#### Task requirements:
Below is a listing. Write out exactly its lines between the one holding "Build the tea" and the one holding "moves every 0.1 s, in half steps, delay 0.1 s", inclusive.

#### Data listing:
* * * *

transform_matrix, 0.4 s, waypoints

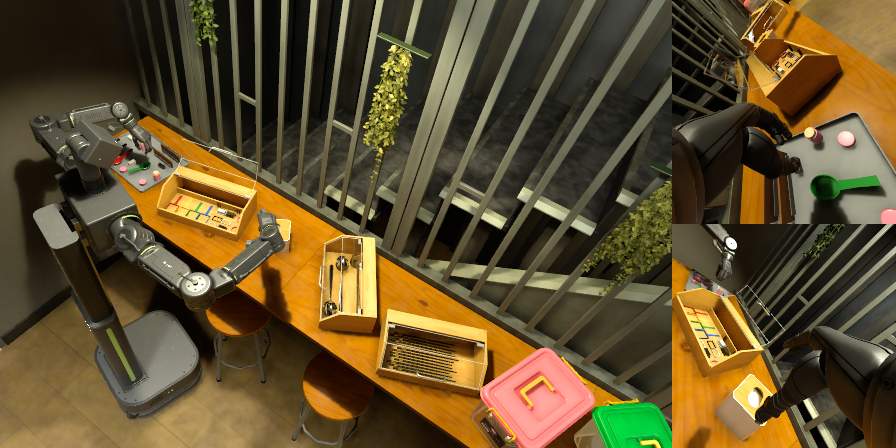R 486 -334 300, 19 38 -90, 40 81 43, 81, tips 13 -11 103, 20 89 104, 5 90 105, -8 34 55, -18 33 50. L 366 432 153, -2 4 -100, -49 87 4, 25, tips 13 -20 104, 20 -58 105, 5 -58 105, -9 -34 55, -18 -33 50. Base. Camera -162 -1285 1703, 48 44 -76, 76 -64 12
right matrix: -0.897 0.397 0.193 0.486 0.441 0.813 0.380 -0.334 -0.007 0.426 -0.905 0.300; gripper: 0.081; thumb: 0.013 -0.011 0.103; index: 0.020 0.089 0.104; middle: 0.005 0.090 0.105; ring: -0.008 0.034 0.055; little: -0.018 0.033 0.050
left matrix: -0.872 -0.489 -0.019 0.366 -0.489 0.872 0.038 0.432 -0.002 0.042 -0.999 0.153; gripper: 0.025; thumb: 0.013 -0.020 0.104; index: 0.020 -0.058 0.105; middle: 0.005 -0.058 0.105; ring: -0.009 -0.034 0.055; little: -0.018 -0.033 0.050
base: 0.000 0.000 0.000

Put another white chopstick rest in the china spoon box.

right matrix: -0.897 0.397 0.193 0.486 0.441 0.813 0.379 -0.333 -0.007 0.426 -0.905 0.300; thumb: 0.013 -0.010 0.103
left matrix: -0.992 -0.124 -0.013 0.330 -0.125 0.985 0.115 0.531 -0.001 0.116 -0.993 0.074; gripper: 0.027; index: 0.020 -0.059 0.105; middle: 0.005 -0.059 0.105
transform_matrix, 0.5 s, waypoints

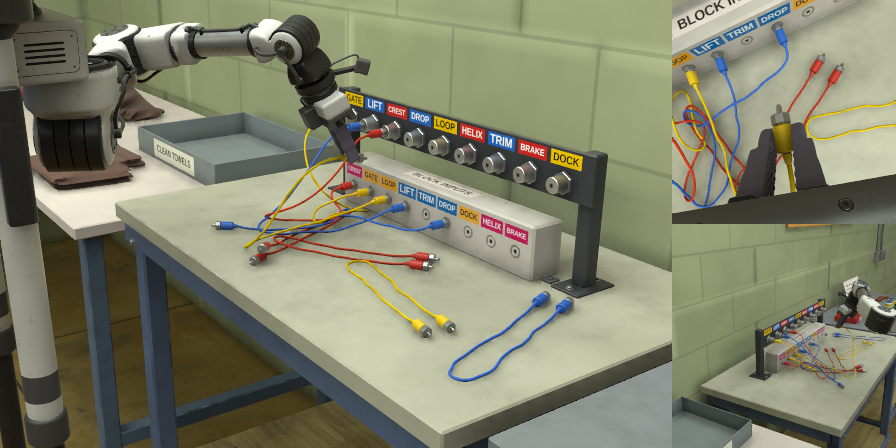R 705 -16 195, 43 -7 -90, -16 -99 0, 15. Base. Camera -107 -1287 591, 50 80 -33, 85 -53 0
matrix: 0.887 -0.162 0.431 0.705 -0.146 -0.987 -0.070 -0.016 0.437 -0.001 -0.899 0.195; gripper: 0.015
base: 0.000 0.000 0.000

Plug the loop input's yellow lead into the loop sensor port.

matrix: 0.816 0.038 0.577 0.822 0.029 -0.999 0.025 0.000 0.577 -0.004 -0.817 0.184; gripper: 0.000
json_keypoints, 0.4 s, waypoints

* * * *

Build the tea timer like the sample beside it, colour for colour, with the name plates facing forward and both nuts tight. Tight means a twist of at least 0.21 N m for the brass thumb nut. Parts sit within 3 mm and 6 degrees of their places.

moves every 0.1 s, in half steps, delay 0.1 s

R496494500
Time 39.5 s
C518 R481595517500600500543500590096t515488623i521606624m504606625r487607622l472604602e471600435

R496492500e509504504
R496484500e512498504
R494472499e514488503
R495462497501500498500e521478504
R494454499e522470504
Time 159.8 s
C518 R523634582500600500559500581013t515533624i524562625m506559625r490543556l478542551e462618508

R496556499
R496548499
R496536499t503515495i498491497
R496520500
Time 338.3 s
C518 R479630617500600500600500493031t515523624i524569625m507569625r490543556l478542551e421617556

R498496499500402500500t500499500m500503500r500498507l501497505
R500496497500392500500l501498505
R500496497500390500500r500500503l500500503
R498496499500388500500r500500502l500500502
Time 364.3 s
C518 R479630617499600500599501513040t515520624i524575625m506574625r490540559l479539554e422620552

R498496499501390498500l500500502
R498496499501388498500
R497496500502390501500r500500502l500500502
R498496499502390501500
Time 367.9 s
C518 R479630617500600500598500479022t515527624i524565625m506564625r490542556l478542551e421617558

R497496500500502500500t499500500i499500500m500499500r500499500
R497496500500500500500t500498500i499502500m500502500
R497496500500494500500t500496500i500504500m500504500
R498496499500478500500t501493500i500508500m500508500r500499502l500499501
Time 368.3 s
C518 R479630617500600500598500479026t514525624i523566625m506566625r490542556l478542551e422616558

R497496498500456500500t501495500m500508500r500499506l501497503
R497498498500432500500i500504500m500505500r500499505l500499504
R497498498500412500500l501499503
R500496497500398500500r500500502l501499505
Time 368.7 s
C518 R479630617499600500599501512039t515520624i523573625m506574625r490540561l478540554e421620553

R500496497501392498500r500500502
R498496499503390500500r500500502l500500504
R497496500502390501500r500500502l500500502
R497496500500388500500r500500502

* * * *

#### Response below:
Build the tea timer like the sample beside it, colour for colour, with the name plates facing forward and both nuts tight. Tight means a twist of at least 0.21 N m for the brass thumb nut. Parts sit within 3 mm and 6 degrees of their places.

moves every 0.1 s, in half steps, delay 0.1 s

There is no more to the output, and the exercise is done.